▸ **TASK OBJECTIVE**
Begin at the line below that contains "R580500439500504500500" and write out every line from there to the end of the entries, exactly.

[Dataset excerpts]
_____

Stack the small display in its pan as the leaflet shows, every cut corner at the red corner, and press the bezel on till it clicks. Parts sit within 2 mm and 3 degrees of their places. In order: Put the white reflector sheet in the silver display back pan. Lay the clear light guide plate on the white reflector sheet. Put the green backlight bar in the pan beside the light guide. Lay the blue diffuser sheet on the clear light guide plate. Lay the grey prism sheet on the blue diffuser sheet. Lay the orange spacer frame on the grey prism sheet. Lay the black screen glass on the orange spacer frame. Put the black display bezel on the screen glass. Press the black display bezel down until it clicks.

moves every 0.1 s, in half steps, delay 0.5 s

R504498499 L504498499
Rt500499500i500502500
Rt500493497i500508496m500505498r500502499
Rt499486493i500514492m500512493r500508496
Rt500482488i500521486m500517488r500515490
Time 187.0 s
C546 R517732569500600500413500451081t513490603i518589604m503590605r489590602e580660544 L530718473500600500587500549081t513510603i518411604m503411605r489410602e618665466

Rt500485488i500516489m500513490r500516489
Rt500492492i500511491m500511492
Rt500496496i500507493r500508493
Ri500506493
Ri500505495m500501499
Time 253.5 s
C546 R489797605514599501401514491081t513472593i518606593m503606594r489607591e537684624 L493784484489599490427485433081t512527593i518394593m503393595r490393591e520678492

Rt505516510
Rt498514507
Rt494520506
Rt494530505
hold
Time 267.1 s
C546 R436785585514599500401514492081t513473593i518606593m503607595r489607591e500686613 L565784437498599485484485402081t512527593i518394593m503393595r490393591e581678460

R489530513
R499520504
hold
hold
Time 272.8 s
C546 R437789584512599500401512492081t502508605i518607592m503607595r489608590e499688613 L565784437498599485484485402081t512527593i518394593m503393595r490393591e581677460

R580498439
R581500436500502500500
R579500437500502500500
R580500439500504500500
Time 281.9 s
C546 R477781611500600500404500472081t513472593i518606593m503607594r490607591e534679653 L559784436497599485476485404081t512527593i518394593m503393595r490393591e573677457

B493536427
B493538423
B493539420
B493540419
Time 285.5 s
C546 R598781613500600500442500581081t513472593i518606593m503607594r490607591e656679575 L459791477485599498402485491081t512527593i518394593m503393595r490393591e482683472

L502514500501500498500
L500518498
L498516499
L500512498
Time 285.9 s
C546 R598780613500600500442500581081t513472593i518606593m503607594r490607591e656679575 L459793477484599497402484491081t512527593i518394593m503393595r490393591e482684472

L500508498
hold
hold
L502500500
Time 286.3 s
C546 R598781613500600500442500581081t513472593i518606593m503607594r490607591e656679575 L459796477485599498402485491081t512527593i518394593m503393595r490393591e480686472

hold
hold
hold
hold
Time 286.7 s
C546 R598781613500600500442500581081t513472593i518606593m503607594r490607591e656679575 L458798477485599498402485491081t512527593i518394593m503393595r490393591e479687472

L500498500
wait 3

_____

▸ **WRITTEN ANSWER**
R580500439500504500500
Time 281.9 s
C546 R477781611500600500404500472081t513472593i518606593m503607594r490607591e534679653 L559784436497599485476485404081t512527593i518394593m503393595r490393591e573677457

B493536427
B493538423
B493539420
B493540419
Time 285.5 s
C546 R598781613500600500442500581081t513472593i518606593m503607594r490607591e656679575 L459791477485599498402485491081t512527593i518394593m503393595r490393591e482683472

L502514500501500498500
L500518498
L498516499
L500512498
Time 285.9 s
C546 R598780613500600500442500581081t513472593i518606593m503607594r490607591e656679575 L459793477484599497402484491081t512527593i518394593m503393595r490393591e482684472

L500508498
hold
hold
L502500500
Time 286.3 s
C546 R598781613500600500442500581081t513472593i518606593m503607594r490607591e656679575 L459796477485599498402485491081t512527593i518394593m503393595r490393591e480686472

hold
hold
hold
hold
Time 286.7 s
C546 R598781613500600500442500581081t513472593i518606593m503607594r490607591e656679575 L458798477485599498402485491081t512527593i518394593m503393595r490393591e479687472

L500498500
wait 3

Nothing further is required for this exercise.